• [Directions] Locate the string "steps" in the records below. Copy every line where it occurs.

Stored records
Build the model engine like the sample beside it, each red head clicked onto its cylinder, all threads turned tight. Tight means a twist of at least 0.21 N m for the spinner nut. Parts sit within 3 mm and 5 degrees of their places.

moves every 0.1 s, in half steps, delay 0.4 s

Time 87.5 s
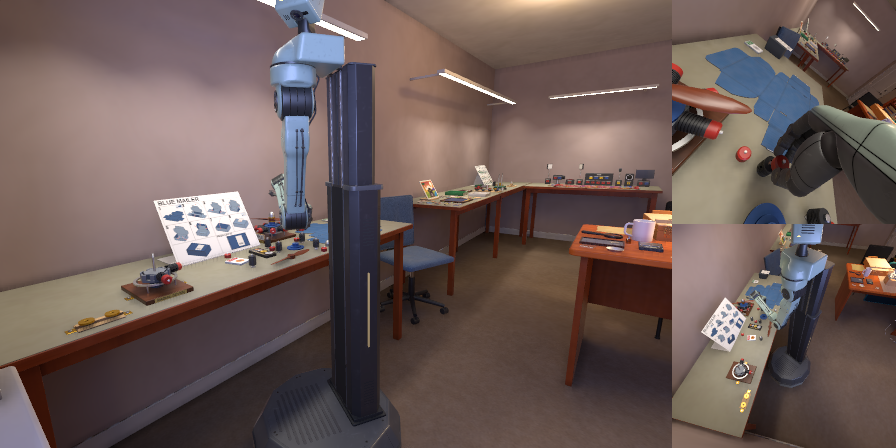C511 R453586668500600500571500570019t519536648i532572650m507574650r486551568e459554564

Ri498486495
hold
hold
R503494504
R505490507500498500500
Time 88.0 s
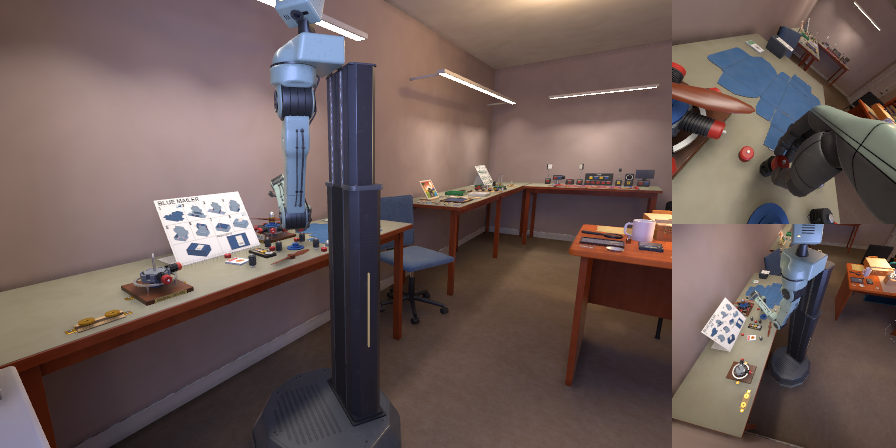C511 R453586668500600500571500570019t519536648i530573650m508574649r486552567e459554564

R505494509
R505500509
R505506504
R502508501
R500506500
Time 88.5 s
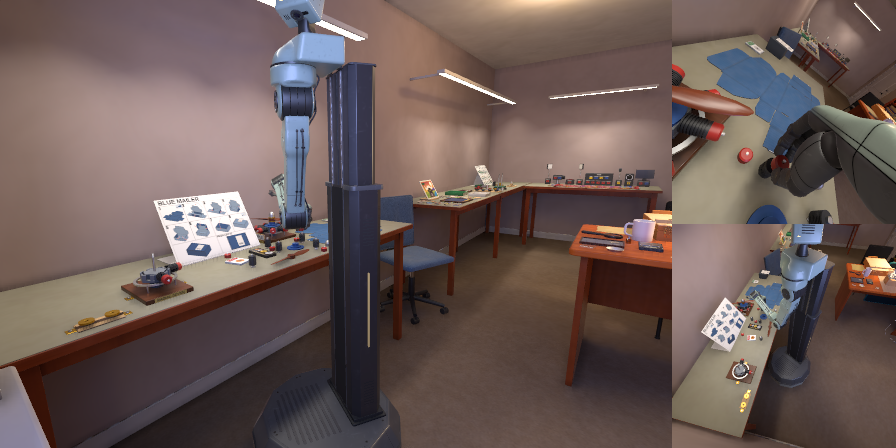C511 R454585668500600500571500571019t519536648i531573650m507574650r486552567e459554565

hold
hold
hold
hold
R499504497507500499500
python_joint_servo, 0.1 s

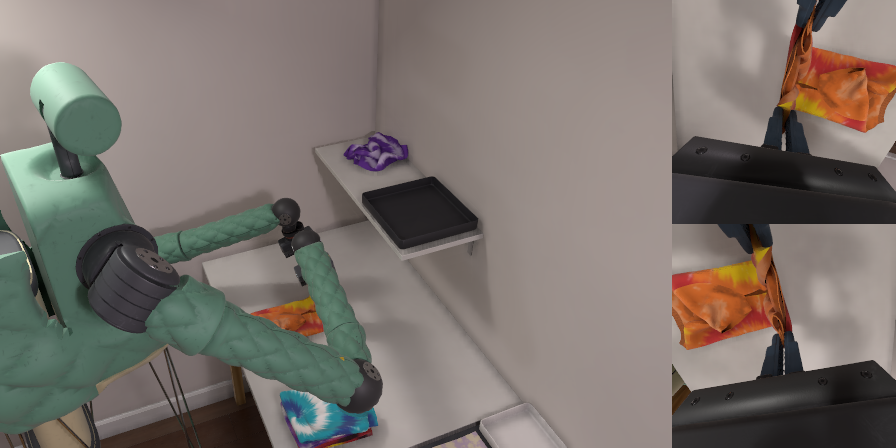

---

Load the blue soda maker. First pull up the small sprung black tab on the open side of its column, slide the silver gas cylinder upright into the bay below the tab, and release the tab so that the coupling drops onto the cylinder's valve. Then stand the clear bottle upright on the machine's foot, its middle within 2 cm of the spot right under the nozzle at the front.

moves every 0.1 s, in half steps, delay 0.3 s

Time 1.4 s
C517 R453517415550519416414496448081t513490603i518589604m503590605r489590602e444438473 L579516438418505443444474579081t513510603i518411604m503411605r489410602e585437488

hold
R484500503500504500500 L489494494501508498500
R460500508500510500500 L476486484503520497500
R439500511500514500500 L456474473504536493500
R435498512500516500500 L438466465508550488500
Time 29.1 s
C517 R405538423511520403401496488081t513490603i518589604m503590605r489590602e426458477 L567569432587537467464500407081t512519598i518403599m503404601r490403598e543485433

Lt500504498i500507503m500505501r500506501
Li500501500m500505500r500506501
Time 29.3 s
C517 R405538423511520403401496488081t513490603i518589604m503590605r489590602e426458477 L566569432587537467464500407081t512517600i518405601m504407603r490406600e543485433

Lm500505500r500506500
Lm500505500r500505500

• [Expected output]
moves every 0.1 s, in half steps, delay 0.4 s
moves every 0.1 s, in half steps, delay 0.3 s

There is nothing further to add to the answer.